Total time on that job: 35 minutes of actual hands-on work + 20 minutes of waiting for the printer to apply settings + 10 minutes of customer hand-holding through the test. I billed it as a one-hour visit at the standard 800 INR rate. The customer paid happily because their previous attempt had cost them a 1,200 INR vendor service call that didn't even fix it.
Extended FAQs
Will firmware updates wipe my SMTP / WiFi / cloud settings?
Usually no. Canon firmware updates preserve the Settings/Registration tree and the Address Book. Two exceptions: a Service Mode firmware downgrade resets to factory; and any update that changes the EAP-TLS minimum cipher suite requires the cert to be re-uploaded. Always export your settings (Remote UI -> Settings/Registration -> Management Settings -> Data Management -> Export) before any major firmware jump.
Why does the panel show 'Setting up' for 5+ minutes after I touch nothing?
That's the printer rebuilding its mDNS / SLP service-advertisement table after a network event - new DHCP lease, gateway change, or a Bonjour helper restart on the LAN. It's harmless. If it lasts more than 8 minutes, there's likely a duplicate-IP collision; check your DHCP scope.
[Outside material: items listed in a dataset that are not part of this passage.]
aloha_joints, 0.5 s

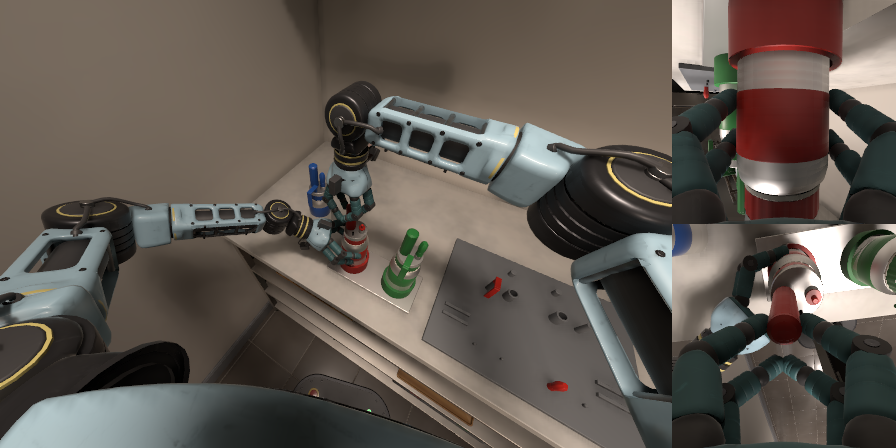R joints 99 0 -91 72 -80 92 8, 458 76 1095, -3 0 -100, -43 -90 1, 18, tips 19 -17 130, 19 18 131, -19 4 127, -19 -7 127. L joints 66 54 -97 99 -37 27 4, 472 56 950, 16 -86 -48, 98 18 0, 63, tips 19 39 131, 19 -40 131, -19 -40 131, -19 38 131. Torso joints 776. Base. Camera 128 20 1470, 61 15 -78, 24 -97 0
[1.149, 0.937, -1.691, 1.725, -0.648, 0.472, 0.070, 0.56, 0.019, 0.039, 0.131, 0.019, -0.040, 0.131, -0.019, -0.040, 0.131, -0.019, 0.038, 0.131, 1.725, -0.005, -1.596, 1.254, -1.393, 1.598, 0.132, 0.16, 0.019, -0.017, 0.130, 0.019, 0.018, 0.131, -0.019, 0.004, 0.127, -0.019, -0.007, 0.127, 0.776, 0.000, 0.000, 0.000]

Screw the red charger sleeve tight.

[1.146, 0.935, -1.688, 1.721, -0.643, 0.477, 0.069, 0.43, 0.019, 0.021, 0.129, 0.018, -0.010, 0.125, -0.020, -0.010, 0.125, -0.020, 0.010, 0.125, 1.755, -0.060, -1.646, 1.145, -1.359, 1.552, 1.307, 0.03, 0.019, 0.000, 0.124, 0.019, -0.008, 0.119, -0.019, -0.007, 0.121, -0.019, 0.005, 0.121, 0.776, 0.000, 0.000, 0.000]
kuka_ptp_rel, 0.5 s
Can I run this with no router (printer-as-AP)?
Yes. Canon PIXMA G-series and some MAXIFY models support 'Wireless Direct' (the printer broadcasts its own SSID). Useful for site work, but you lose internet on the connected device while it's joined to the printer's SSID. iOS and Android handle this gracefully; Windows 11 sometimes drops the cellular fallback if you don't explicitly set 'metered' on the printer SSID.
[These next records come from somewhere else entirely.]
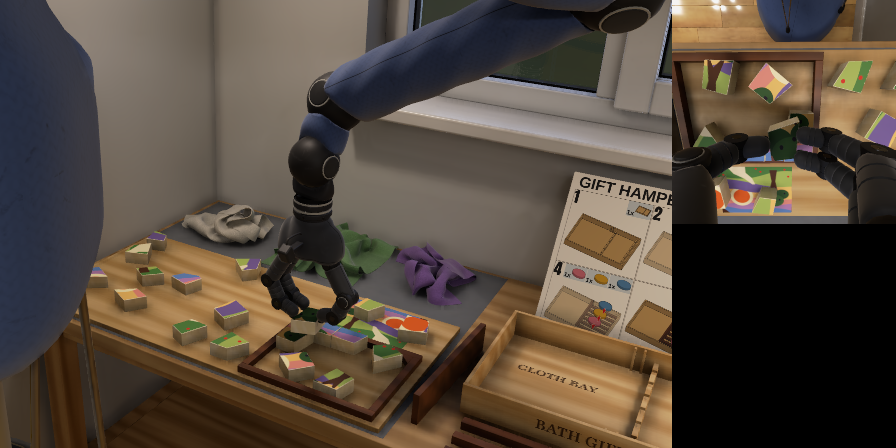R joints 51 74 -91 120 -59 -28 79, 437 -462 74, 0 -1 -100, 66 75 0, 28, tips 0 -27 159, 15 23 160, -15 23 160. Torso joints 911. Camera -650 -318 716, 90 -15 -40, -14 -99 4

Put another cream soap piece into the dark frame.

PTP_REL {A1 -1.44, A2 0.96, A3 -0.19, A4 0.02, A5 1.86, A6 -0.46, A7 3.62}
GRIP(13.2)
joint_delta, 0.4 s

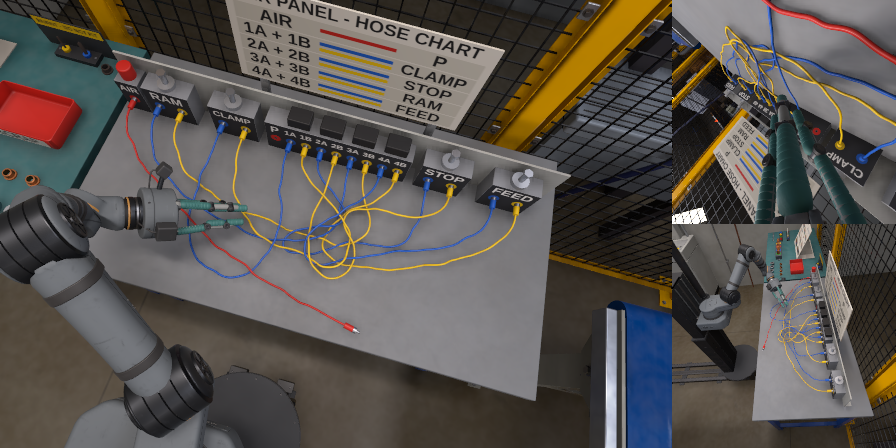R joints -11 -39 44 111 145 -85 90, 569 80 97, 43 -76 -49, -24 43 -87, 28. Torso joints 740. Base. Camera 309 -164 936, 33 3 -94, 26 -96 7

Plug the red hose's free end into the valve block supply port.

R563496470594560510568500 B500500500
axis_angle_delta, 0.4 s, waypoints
Do I need a static IP for the printer?
Yes if you've configured destinations on PCs / file shares by IP. No if everything talks via mDNS / Bonjour or DNS hostname. The cleanest setup: DHCP reservation on the router (so the printer always gets the same IP) + an A record on your DNS server pointing to that IP. Then drivers and address books reference the hostname, and the IP can change without breaking anything.
What's the realistic lifetime on this Canon inkjet and laser?
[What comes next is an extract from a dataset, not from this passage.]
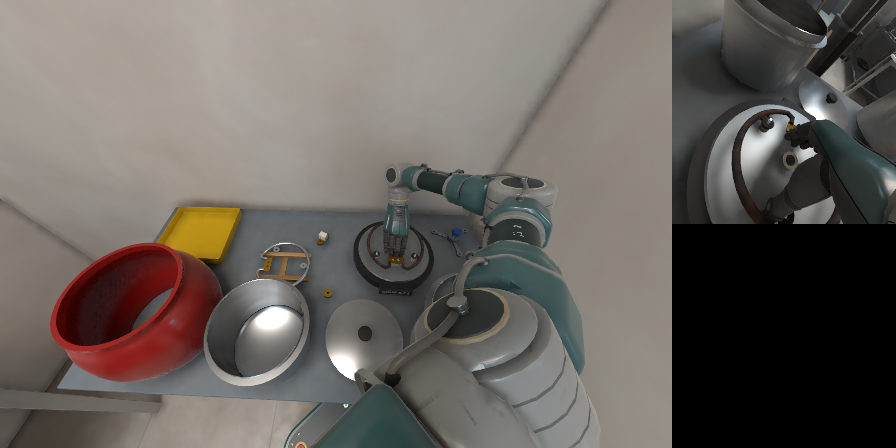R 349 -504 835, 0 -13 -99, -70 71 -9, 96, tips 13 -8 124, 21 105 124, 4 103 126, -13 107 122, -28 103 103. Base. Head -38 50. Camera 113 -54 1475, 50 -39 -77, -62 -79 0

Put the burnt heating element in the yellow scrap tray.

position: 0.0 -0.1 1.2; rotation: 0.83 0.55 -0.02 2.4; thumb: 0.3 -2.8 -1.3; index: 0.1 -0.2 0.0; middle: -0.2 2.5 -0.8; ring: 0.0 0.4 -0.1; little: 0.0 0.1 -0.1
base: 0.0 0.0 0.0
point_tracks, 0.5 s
Mechanical life is 30,000-150,000 pages depending on model class. PIXMA G-series EcoTanks I've seen last 4-5 years in a 100-page-a-day print shop. imageRUNNER ADVANCE A3 multifunctions in a 5,000-page-a-month office last 6-8 years on parts-only service. The first failure is usually the maintenance box (waste ink pad) on inkjets or the fuser on lasers - both are end-user replaceable at 800-2,500 INR per part.
What if I'm doing this remotely for a customer?
Canon Remote UI over the public internet is a bad idea. Instead: VPN into the customer's network (Tailscale on a Raspberry Pi works beautifully for small offices), then access Remote UI on the LAN IP. uniFLOW Online and Canon Cloud Service let you push some settings via the cloud, but for SMTP / WiFi / cert work you really need direct Remote UI access.